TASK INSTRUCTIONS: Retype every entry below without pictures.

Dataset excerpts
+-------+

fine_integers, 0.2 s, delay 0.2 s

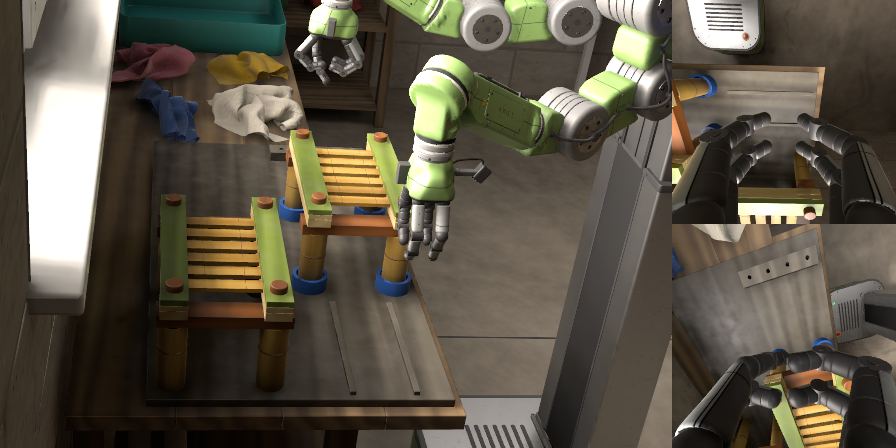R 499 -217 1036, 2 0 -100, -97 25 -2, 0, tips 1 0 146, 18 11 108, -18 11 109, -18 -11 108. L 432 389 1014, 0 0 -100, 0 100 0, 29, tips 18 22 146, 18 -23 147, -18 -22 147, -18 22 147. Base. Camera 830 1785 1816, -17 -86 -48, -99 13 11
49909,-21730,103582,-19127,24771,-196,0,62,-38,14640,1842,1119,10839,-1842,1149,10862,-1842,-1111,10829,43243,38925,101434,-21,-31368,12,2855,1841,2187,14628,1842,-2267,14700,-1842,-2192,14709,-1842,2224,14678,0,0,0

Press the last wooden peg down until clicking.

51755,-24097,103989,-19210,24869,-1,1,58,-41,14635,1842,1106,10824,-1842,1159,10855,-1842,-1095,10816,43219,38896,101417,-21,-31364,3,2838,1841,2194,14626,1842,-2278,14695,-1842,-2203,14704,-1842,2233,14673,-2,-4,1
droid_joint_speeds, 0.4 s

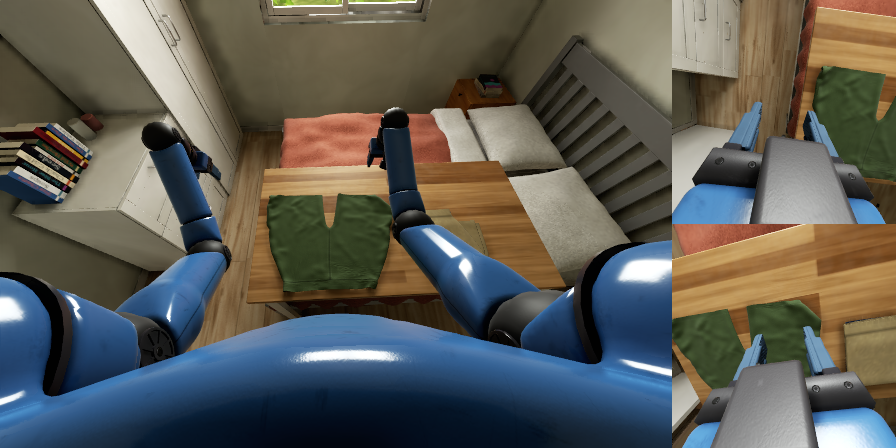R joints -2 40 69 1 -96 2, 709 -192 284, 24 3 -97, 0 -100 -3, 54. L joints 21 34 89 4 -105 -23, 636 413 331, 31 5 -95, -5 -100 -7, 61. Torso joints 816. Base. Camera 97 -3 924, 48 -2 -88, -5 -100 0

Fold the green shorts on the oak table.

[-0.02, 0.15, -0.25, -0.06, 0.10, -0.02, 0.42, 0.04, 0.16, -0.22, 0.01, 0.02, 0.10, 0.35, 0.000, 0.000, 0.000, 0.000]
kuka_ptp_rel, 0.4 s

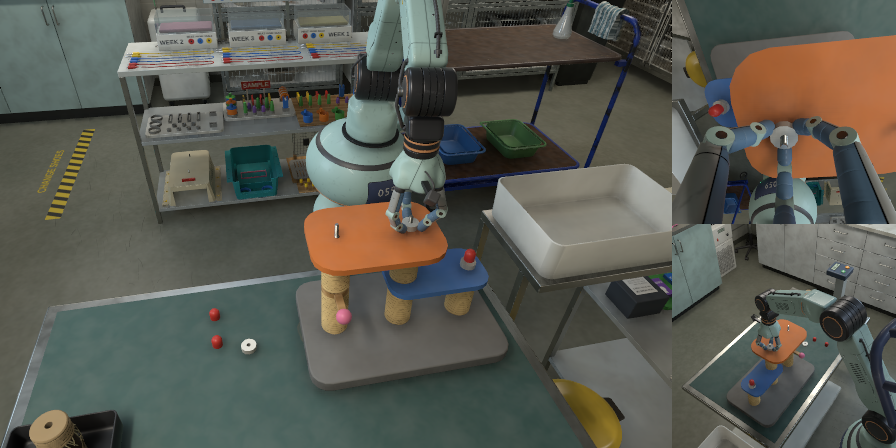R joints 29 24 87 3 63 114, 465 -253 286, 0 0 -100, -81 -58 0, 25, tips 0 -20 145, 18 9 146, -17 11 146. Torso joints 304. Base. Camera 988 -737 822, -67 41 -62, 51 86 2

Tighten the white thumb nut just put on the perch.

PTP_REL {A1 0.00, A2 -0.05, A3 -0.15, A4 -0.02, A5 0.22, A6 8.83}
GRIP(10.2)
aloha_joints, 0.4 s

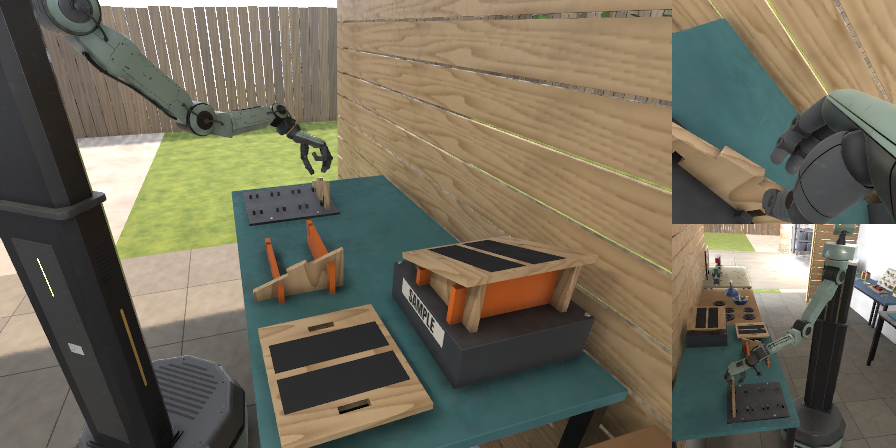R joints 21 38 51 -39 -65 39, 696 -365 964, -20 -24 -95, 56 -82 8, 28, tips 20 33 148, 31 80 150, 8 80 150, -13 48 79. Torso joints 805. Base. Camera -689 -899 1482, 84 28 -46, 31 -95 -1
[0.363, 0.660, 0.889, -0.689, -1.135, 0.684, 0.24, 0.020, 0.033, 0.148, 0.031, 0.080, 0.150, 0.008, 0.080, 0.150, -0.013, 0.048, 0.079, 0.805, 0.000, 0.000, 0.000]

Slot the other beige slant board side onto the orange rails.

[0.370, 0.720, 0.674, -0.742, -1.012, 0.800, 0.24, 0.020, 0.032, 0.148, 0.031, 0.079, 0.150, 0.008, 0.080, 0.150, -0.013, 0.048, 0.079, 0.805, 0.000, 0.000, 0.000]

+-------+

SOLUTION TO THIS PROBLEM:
fine_integers, 0.2 s, delay 0.2 s

R 499 -217 1036, 2 0 -100, -97 25 -2, 0, tips 1 0 146, 18 11 108, -18 11 109, -18 -11 108. L 432 389 1014, 0 0 -100, 0 100 0, 29, tips 18 22 146, 18 -23 147, -18 -22 147, -18 22 147. Base. Camera 830 1785 1816, -17 -86 -48, -99 13 11
49909,-21730,103582,-19127,24771,-196,0,62,-38,14640,1842,1119,10839,-1842,1149,10862,-1842,-1111,10829,43243,38925,101434,-21,-31368,12,2855,1841,2187,14628,1842,-2267,14700,-1842,-2192,14709,-1842,2224,14678,0,0,0

Press the last wooden peg down until clicking.

51755,-24097,103989,-19210,24869,-1,1,58,-41,14635,1842,1106,10824,-1842,1159,10855,-1842,-1095,10816,43219,38896,101417,-21,-31364,3,2838,1841,2194,14626,1842,-2278,14695,-1842,-2203,14704,-1842,2233,14673,-2,-4,1
droid_joint_speeds, 0.4 s

R joints -2 40 69 1 -96 2, 709 -192 284, 24 3 -97, 0 -100 -3, 54. L joints 21 34 89 4 -105 -23, 636 413 331, 31 5 -95, -5 -100 -7, 61. Torso joints 816. Base. Camera 97 -3 924, 48 -2 -88, -5 -100 0

Fold the green shorts on the oak table.

[-0.02, 0.15, -0.25, -0.06, 0.10, -0.02, 0.42, 0.04, 0.16, -0.22, 0.01, 0.02, 0.10, 0.35, 0.000, 0.000, 0.000, 0.000]
kuka_ptp_rel, 0.4 s

R joints 29 24 87 3 63 114, 465 -253 286, 0 0 -100, -81 -58 0, 25, tips 0 -20 145, 18 9 146, -17 11 146. Torso joints 304. Base. Camera 988 -737 822, -67 41 -62, 51 86 2

Tighten the white thumb nut just put on the perch.

PTP_REL {A1 0.00, A2 -0.05, A3 -0.15, A4 -0.02, A5 0.22, A6 8.83}
GRIP(10.2)
aloha_joints, 0.4 s

R joints 21 38 51 -39 -65 39, 696 -365 964, -20 -24 -95, 56 -82 8, 28, tips 20 33 148, 31 80 150, 8 80 150, -13 48 79. Torso joints 805. Base. Camera -689 -899 1482, 84 28 -46, 31 -95 -1
[0.363, 0.660, 0.889, -0.689, -1.135, 0.684, 0.24, 0.020, 0.033, 0.148, 0.031, 0.080, 0.150, 0.008, 0.080, 0.150, -0.013, 0.048, 0.079, 0.805, 0.000, 0.000, 0.000]

Slot the other beige slant board side onto the orange rails.

[0.370, 0.720, 0.674, -0.742, -1.012, 0.800, 0.24, 0.020, 0.032, 0.148, 0.031, 0.079, 0.150, 0.008, 0.080, 0.150, -0.013, 0.048, 0.079, 0.805, 0.000, 0.000, 0.000]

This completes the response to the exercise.